Internal Kroger documents show 1 in 5 of its store associates were on government assistance in 2017.
Latonya Davis: My income from Kroger is very important because I have little ones. I am the bread winner of this family.
Sean Embly: There was a study published by the economic round table. And some of the things that came out in that study was, 78% of Kroger workers were dealing with food insecurity. So when you put it into that perspective, missing a paycheck or two is catastrophic.
Latonya Davis: It made me feel less than a mother because as a mother I was supposed to be the one to provide. You can’t provide if there ain’t nothing there to provide … It was frustrating. It was hard. It is time for Kroger to wake up because … if it ain’t for us little people, Kroger can’t make no money.
Kathy Coy: Here’s my apron, <laugh>, and on the inside of the apron is the, is the Kroger promise that we’re supposed to memorize. It says, because our purpose is to feed the human spirit. We promise everyone friendly and caring, everything fresh, uplift in every way, and improve every day.
Videographer: Do you think they live up to that?
Kathy Coy: Oh, no. <laugh>, they know it’s <laugh>. No, I don’t think they do. <laugh>. I started to really look at my pay stub and I noticed that I usually get $20 a week taken out, as a health copay.

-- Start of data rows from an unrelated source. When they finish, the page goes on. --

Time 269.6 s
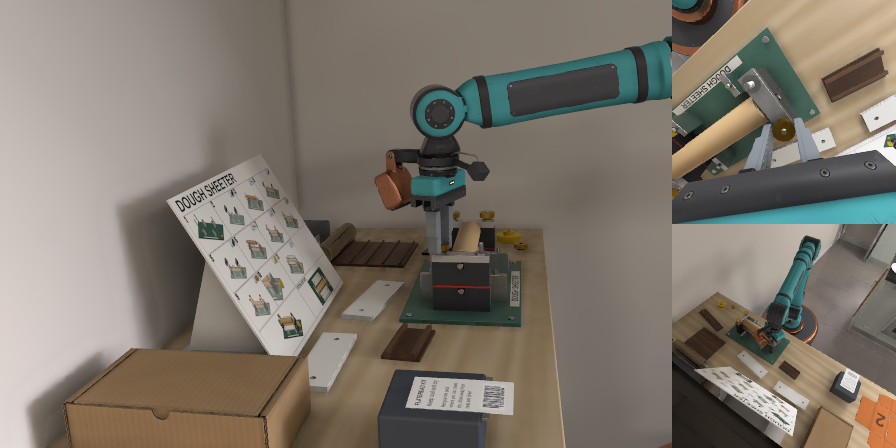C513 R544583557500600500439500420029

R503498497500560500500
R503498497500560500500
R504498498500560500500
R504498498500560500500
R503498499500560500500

I noticed it was 40, so they had doubled it. Like for instance, this is this week that I haven’t put in there yet, and I just, I just checked it and sure enough they have, they have double charged me again for the health copay, 40 instead of 20. The fact that I’m getting closer to retirement, and I don’t want to walk away from this job without being fully paid for all the work that I’ve done. It feels very violating. I feel it goes beyond, just the actual money they owe me. I feel all the stress, I don’t know, it just caused a lot of stress in my life.
Sean Embly: It’s really the, the humanity that I think Kroger is lacking by not making this their number one priority. We know that they have devoted a ton of resources to to try and merge with one of their biggest competitors, Albertsons.
[News Clip]: Kroger plants to buy Albertsons for $24 billion, potentially creating a grocery empire.
Kathy Coy: QFC, when I started, was its own family owned store. Um, and then Kroger took it over. When it was mainly, uh, family run, we would have things like, uh, a full Thanksgiving in our break room for Thanksgiving. We would get gift cards for like a hundred dollars for Christmas. And then over the years, um, when Kroger bought it, it just became less and less to the point where, now even to get a free, quote free Turkey, we have to buy $25 worth of groceries.
Latonya Davis: Are you just gonna keep being big, big, big and just let everything else go underneath the cover? Because I have seen that for super giant stores, they get bigger and bigger and bigger and look good in the public eye, but they forget about the stuff they actually gotta deal with.
Sean Embly: It’s such a fundamental thing of getting paid, right? We all deserve to get paid, we all have a right to get paid for the work that we do, I think that’s an important discussion. I think it’s important to think about, the company who’s already really big, getting bigger and how difficult they, it’s gonna be for them to run their company if they’re already having trouble simply paying their workers.
Kathy Coy: I wish they would understand to be in our shoes, that, that we all work super, super hard. We all do our best every day for them.
Kathy and Latonya ultimately received their missing paychecks, between 1 and 2 months late. Kathy continued to deal with incorrect deductions until she retired in April 2023.
Kathy Coy: The money is really not the issue is, you know, it’s, it’s the fact that, um, the situation has happened and no one’s really wanted to take care of it or take responsibility for it.
Latonya Davis: If you go to work, you are entitled to an honest paycheck and if you work and you don’t get that paycheck, your right has been violated. It was a slap in the face coming from my company that I work for because they weren’t willing to help me when I helped them. But now my question is with Kroger: the table has flipped, Kroger, your employees need help. What do you do?